I found in conversations - particularly over the last year, shall we say - the idea that we really can't stop things.

This is from Ezra Klein's column from just earlier in November.

and saying one of his lessons from the upheaval at OpenAI was to say that--

real concern that we really just don't have the capacity if you thought of the nonprofit governance board as an off switch, right.

We could turn things off if we thought it was unsafe. He's taking the lesson to say,

one of the things we've learned is that that's a bit of a paper tiger when you got billions of dollars on the other side.

So concluded this column with the ominous, there is no off switch. There again, you sort of see lots of people saying it's really just inevitable.

the nature of competition, the nature of geopolitics. you just cannot stop it.

Jurgen Schmidhuber is saying here, surely not on an international level. I hear a lot of comments like this because,

you know, even if one country wants to do that, other countries may have different goals.

So there's a real throwing up of hands. So this is also thinking about the response to the pause letter.

and Geoff Hinton gave a talk that we sponsored earlier in October this year at the University of Toronto,

on the question of will digital intelligence replace biological intelligence? His answer:

Yes.. or at least my best guess is they will take over. They'll be much more intelligent than people ever were,

and that we will just be a passing stage. That's my best guess and I hope I'm wrong but there's

a strong sense of inevitability that there's no way to slow things down. There's no way to stop things.

And so what I want to talk about is the idea that maybe there are some things we're not taking into account.

Let's see is that, so this is the question, is global proliferation of increasingly powerful,

unsafe AI systems just inevitable. Anybody's talking about P(Doom)s,

- I guess is thinking about it - it's just a doom scenario. So I want to suggest that it's maybe not. Now,

maybe there should be a question mark after this because I don't want this to be--

I want to throw these ideas out here. There is lots of holes to poke because we have legal and regulatory tools for

turning off or at least slowing down AI that I think we're not thinking through.

And so part of what I want to bring to the conversation is just a bit more of a sophisticated nuanced 

idea about how regulation and governance can work because I think we might primarily have been talking about standards,

the idea that we would impose requirements on developers. And then everybody says, yeah,

but our governments are stupid and they're weak and they won't be able to stop anybody and those bad governments 

won't do it at all either. So I think there's a little, actually a little bit more hope here than we think.

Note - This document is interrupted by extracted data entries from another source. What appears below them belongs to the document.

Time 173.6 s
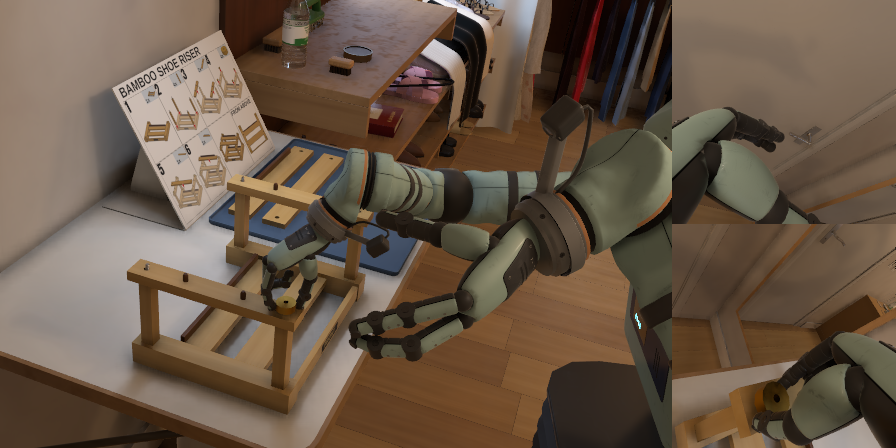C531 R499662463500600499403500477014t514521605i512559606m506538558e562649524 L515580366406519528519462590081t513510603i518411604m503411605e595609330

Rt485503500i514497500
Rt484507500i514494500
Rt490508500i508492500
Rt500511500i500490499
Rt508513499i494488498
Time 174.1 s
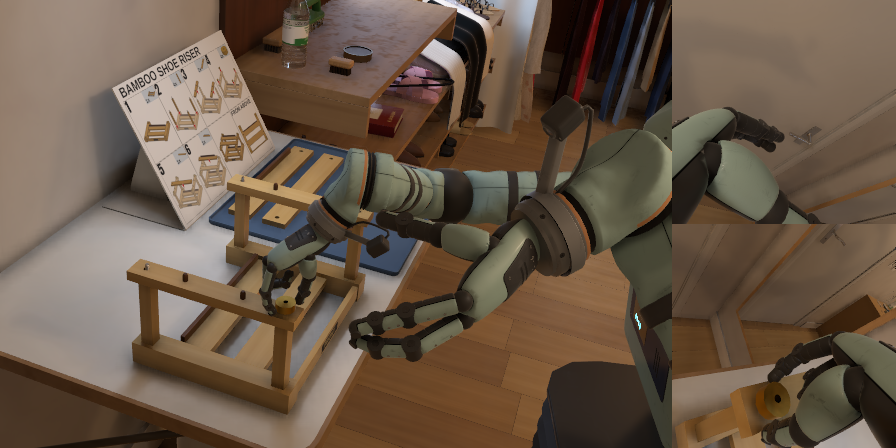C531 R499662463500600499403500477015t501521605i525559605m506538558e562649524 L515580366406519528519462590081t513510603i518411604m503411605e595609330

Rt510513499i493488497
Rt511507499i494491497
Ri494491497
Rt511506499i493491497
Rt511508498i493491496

So. Here's the structure of my argument. First of all, recognize that our frontier AI systems,

those big advances we're seeing are driven by private sector, market competition.

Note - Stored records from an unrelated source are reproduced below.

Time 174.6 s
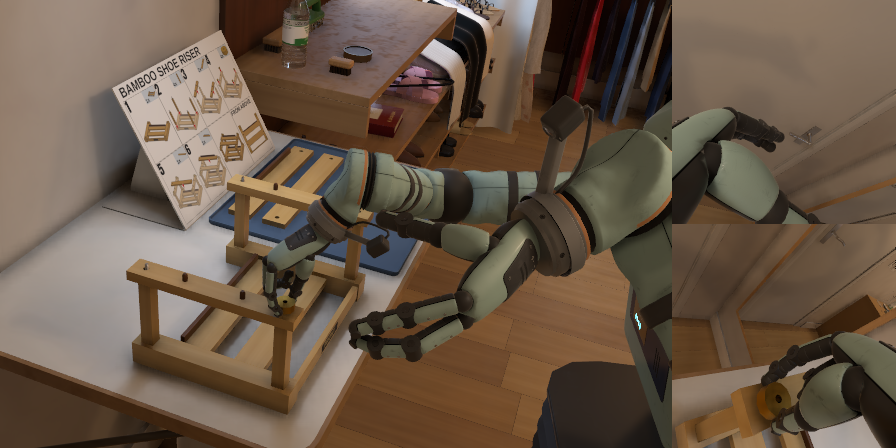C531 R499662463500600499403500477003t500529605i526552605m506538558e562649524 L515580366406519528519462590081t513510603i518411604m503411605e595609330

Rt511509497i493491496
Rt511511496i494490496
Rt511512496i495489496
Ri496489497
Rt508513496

Fundamentally, we often see this as part of the problem that because it's in the private sector,

there's certainly challenges we face there because we can't see what's happening inside.

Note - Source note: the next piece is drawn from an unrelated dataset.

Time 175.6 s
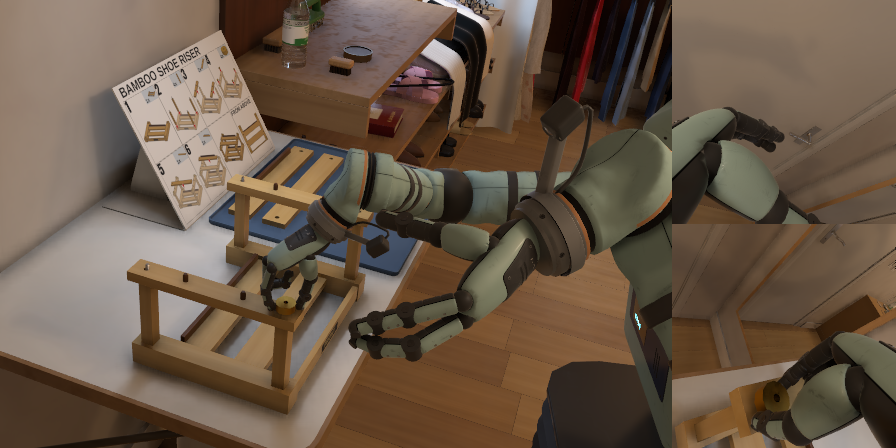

We can't study the models unless you're inside the firms. But it's being driven by private sector market competition.

Now, if that wasn't the case, if this was more like nuclear technology exclusively produced in the public sector,

we have other kinds of tools available. Now, just imagine that world where you needed the scale of government and only

the scale of government could produce these technologies. Then we're looking at agreements between countries and we have seen some successes around powerful

technologies like nuclear. But that's not the argument I want to make here. I just want to say,

let's look at the world we're in. The world we're in is that this is coming out of the private sector market competition.

And that's when I'm going to say, OK, now I'm an economist, I want to talk about some of the economics of that.

[audience member] Is your claim that you can have tools to stop it also in China, or only in the US?

Let me get through it and I'll get to China at the end. But it's I just want to develop this argument here.

So it's private sector market competition. The incentive to invest in foundation models

scales with market demand for the for applications. So,

why did we see the move from a nonprofit to a capped for-profit company for OpenAI?

It was because of the need for high levels of private sector investment, and that was something that required participating in markets.

So and the incentive to invest in foundation models, the billions that are getting poured in is because of the potential

economic value of securing those applications - and it's ginormous, right?

Because... my favorite title ever GPTs are GPTs. Generative pretrained transformers are general purpose technologies, right?

If you're in inventing intelligence, it's in everything. So think about the scale of the world economy and we're thinking about that kind.

So that is what is attracting, I mean, just unheard-of amounts of investment into and we will continue to do so.

Again, this is a market incentive to invest because there's a market at the end of the road.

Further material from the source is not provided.